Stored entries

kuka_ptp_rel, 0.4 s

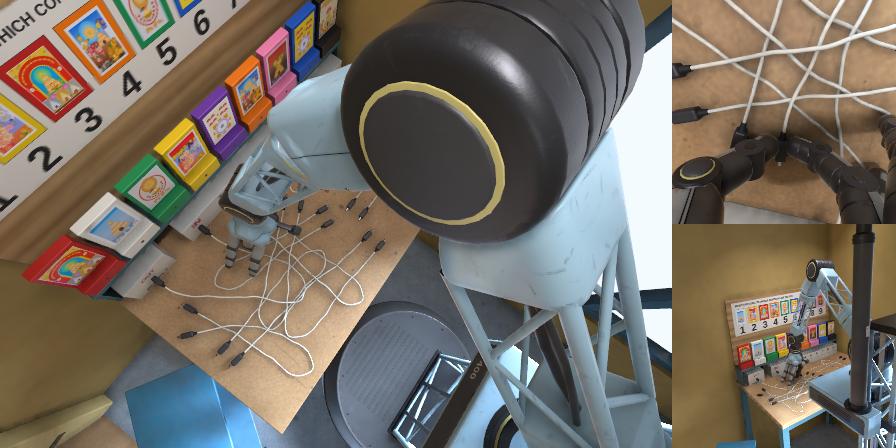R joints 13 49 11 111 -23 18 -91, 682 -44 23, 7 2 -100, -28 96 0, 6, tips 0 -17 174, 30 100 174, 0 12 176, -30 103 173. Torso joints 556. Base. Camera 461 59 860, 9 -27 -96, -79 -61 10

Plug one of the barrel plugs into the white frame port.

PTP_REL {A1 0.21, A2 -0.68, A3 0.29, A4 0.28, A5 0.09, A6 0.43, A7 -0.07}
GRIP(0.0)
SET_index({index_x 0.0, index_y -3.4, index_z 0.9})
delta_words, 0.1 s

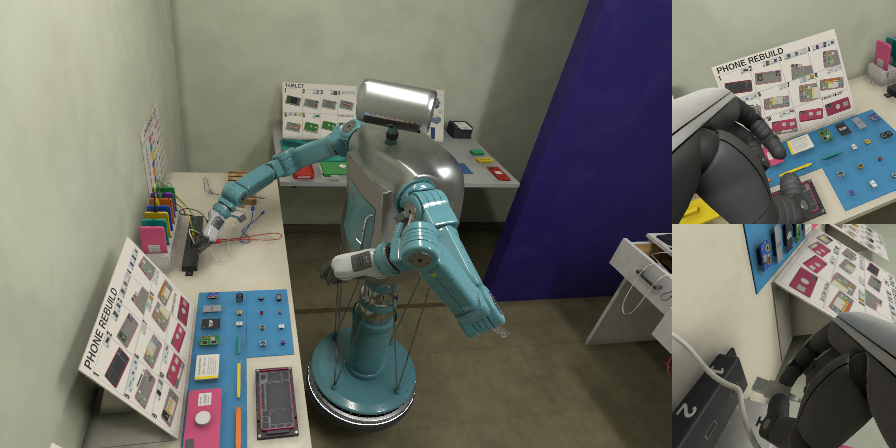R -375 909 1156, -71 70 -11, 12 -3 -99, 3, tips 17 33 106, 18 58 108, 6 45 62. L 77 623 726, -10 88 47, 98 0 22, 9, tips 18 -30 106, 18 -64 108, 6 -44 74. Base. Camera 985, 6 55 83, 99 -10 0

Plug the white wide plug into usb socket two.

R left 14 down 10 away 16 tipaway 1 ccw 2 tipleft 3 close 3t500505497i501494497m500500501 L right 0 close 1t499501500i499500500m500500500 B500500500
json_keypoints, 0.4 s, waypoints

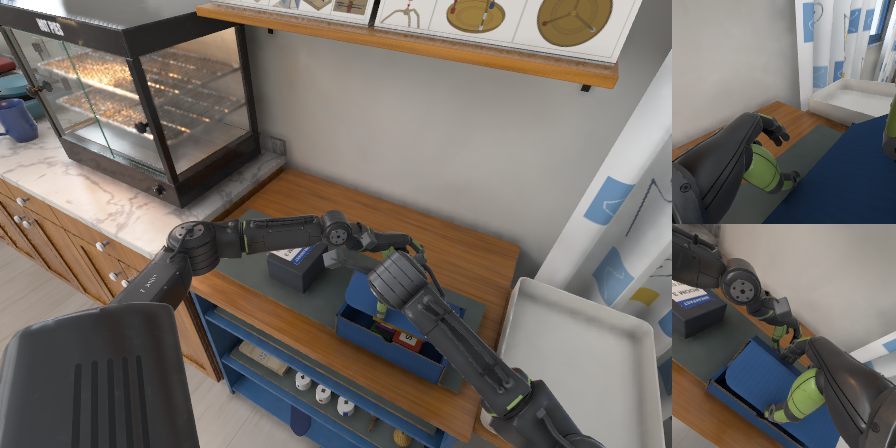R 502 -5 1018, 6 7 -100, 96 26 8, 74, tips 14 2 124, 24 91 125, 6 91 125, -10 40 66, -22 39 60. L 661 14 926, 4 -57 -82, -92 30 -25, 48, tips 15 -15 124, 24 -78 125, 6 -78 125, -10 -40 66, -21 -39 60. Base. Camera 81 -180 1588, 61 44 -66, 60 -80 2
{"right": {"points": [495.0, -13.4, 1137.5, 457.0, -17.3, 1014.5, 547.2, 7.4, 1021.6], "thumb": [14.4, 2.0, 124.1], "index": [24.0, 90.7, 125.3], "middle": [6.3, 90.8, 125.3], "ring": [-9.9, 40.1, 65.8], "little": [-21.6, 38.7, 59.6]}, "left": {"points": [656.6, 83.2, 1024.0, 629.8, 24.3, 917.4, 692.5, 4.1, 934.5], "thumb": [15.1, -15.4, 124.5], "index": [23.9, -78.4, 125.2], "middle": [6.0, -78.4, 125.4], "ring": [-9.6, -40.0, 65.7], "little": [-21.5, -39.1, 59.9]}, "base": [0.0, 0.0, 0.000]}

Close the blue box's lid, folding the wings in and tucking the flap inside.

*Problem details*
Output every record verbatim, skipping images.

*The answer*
kuka_ptp_rel, 0.4 s

R joints 13 49 11 111 -23 18 -91, 682 -44 23, 7 2 -100, -28 96 0, 6, tips 0 -17 174, 30 100 174, 0 12 176, -30 103 173. Torso joints 556. Base. Camera 461 59 860, 9 -27 -96, -79 -61 10

Plug one of the barrel plugs into the white frame port.

PTP_REL {A1 0.21, A2 -0.68, A3 0.29, A4 0.28, A5 0.09, A6 0.43, A7 -0.07}
GRIP(0.0)
SET_index({index_x 0.0, index_y -3.4, index_z 0.9})
delta_words, 0.1 s

R -375 909 1156, -71 70 -11, 12 -3 -99, 3, tips 17 33 106, 18 58 108, 6 45 62. L 77 623 726, -10 88 47, 98 0 22, 9, tips 18 -30 106, 18 -64 108, 6 -44 74. Base. Camera 985, 6 55 83, 99 -10 0

Plug the white wide plug into usb socket two.

R left 14 down 10 away 16 tipaway 1 ccw 2 tipleft 3 close 3t500505497i501494497m500500501 L right 0 close 1t499501500i499500500m500500500 B500500500
json_keypoints, 0.4 s, waypoints

R 502 -5 1018, 6 7 -100, 96 26 8, 74, tips 14 2 124, 24 91 125, 6 91 125, -10 40 66, -22 39 60. L 661 14 926, 4 -57 -82, -92 30 -25, 48, tips 15 -15 124, 24 -78 125, 6 -78 125, -10 -40 66, -21 -39 60. Base. Camera 81 -180 1588, 61 44 -66, 60 -80 2
{"right": {"points": [495.0, -13.4, 1137.5, 457.0, -17.3, 1014.5, 547.2, 7.4, 1021.6], "thumb": [14.4, 2.0, 124.1], "index": [24.0, 90.7, 125.3], "middle": [6.3, 90.8, 125.3], "ring": [-9.9, 40.1, 65.8], "little": [-21.6, 38.7, 59.6]}, "left": {"points": [656.6, 83.2, 1024.0, 629.8, 24.3, 917.4, 692.5, 4.1, 934.5], "thumb": [15.1, -15.4, 124.5], "index": [23.9, -78.4, 125.2], "middle": [6.0, -78.4, 125.4], "ring": [-9.6, -40.0, 65.7], "little": [-21.5, -39.1, 59.9]}, "base": [0.0, 0.0, 0.000]}

Close the blue box's lid, folding the wings in and tucking the flap inside.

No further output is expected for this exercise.